Он помолчал, и следующая мысль прозвучала с неизбежностью приговора.
– Эксперимент провален. Система нежизнеспособна. Её необходимо аннигилировать.
– Уничтожить? – с сомнением переспросил Второй. – Целый мир? Со всеми, кто в нём… существует?
– Существует – не значит живёт, – безжалостно парировал Первый. – Оставить как есть – жестокость большая, чем уничтожение. Это как оставлять тело с мёртвым мозгом на аппарате искусственного жизнеобеспечения на вечные времена. Это бессмысленно и безнравственно. Ошибку надо признать. И её последствия – ликвидировать.
– Но… – попытался возразить Второй, однако не нашёл аргументов. Он смотрел на тихие, безлюдные города, на бредущих по полям без цели существ, и его охватывало беспросветное отчаяние. Он хотел улучшения, прорыва, откровения. А в результате получил музей восковых фигур под открытым небом.
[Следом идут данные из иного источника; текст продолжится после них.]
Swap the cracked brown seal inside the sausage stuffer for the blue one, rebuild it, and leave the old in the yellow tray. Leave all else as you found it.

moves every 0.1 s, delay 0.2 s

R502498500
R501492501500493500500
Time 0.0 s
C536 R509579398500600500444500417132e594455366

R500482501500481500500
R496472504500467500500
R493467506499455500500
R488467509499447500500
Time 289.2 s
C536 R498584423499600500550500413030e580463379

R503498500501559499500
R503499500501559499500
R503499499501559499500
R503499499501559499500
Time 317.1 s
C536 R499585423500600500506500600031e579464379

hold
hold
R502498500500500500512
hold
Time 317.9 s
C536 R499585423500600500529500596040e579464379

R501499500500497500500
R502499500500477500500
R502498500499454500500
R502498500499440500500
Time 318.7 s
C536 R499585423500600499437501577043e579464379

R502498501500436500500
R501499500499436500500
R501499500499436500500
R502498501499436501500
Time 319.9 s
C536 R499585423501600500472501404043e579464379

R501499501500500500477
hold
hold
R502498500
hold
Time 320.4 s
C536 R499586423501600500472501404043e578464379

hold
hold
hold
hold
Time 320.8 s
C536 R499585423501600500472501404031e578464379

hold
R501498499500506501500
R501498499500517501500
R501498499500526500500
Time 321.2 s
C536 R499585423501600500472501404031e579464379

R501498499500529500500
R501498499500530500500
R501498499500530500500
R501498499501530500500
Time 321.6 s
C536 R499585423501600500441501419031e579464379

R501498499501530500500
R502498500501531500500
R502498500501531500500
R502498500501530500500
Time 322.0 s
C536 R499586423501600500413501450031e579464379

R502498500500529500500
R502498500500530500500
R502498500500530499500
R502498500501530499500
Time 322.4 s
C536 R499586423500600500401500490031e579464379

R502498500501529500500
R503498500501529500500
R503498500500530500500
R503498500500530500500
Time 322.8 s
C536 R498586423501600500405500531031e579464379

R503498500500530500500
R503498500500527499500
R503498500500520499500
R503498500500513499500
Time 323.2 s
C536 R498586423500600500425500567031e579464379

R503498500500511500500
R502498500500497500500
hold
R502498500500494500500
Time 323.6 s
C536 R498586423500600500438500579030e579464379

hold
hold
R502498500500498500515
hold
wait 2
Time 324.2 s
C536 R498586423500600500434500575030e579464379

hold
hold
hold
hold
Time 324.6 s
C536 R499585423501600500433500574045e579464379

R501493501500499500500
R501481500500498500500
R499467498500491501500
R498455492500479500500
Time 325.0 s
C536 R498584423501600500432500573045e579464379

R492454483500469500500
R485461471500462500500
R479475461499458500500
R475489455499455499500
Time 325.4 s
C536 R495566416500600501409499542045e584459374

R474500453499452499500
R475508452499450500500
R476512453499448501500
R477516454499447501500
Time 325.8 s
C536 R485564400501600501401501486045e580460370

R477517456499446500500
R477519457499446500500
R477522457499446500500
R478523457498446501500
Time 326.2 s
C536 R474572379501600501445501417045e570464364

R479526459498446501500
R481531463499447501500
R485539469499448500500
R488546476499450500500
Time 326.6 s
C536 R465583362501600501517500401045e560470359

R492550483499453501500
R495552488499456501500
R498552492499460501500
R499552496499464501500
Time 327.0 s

– Придётся начинать всё сначала, – произнёс Первый, и в его «голосе» прозвучала нечеловеческая, божественная усталость. – Хорошо, не аннигилировать, а откатить время. Вернуть всё в точку, предшествующую нашему вмешательству. Вернуть им их страх. Их язву. Их терновый венец.
– Вернуть? – с надеждой переспросил Второй. – Но разве теперь, зная истинную природу их мотивов, они не будут для нас… жалки? Не будут ли их подвиги казаться фарсом, а любовь – биохимической уловкой?
Первый снова издал подобие смеха, но на этот раз в нём была горечь.
– А разве они были для нас другими до этого? Мы всегда знали. Просто теперь… мы знаем это наверняка. Достоверно выяснили, что бывает без этого. И теперь их борьба, их страх, их смех и слёзы – всё это будет казаться не жалким, а… ценным. Хрупким и драгоценным, как единственная свеча в бескрайней, ледяной вселенной. Они имеют право на свою болезнь. И на своё достоинство перед лицом этой болезни.